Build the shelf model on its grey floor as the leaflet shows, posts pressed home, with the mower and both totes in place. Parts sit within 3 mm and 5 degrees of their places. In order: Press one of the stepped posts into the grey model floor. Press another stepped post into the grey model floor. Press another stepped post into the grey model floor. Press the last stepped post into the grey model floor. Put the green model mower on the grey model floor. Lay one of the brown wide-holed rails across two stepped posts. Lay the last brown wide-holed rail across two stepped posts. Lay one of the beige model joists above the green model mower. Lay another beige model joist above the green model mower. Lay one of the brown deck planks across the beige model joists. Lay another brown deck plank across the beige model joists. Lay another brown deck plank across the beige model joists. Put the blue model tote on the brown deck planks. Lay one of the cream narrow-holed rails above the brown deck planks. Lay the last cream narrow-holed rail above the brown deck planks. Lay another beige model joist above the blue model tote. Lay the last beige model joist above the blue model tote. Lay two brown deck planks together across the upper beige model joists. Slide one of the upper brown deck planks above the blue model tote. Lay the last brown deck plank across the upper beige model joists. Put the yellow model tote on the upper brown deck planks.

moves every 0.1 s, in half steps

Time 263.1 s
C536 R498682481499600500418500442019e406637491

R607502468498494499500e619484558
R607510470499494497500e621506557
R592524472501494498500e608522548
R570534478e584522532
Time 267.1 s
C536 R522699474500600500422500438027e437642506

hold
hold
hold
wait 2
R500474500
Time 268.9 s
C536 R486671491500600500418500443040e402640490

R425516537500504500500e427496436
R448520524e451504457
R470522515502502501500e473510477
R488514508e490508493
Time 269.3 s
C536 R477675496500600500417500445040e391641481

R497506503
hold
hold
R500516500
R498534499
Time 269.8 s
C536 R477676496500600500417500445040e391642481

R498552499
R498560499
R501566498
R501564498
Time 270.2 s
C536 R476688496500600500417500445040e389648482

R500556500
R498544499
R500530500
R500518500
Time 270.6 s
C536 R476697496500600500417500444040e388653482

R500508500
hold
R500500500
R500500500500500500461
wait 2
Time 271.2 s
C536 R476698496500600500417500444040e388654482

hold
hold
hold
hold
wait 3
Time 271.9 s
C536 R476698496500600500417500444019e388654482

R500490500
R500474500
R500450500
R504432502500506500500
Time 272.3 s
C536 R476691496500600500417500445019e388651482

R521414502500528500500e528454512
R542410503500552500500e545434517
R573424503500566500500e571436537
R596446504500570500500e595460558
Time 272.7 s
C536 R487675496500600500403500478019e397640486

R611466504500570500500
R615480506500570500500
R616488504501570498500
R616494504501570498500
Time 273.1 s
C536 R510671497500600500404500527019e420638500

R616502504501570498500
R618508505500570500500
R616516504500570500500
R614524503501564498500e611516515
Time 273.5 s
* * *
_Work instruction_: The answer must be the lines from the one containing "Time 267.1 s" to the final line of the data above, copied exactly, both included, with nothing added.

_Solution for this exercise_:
Time 267.1 s
C536 R522699474500600500422500438027e437642506

hold
hold
hold
wait 2
R500474500
Time 268.9 s
C536 R486671491500600500418500443040e402640490

R425516537500504500500e427496436
R448520524e451504457
R470522515502502501500e473510477
R488514508e490508493
Time 269.3 s
C536 R477675496500600500417500445040e391641481

R497506503
hold
hold
R500516500
R498534499
Time 269.8 s
C536 R477676496500600500417500445040e391642481

R498552499
R498560499
R501566498
R501564498
Time 270.2 s
C536 R476688496500600500417500445040e389648482

R500556500
R498544499
R500530500
R500518500
Time 270.6 s
C536 R476697496500600500417500444040e388653482

R500508500
hold
R500500500
R500500500500500500461
wait 2
Time 271.2 s
C536 R476698496500600500417500444040e388654482

hold
hold
hold
hold
wait 3
Time 271.9 s
C536 R476698496500600500417500444019e388654482

R500490500
R500474500
R500450500
R504432502500506500500
Time 272.3 s
C536 R476691496500600500417500445019e388651482

R521414502500528500500e528454512
R542410503500552500500e545434517
R573424503500566500500e571436537
R596446504500570500500e595460558
Time 272.7 s
C536 R487675496500600500403500478019e397640486

R611466504500570500500
R615480506500570500500
R616488504501570498500
R616494504501570498500
Time 273.1 s
C536 R510671497500600500404500527019e420638500

R616502504501570498500
R618508505500570500500
R616516504500570500500
R614524503501564498500e611516515
Time 273.5 s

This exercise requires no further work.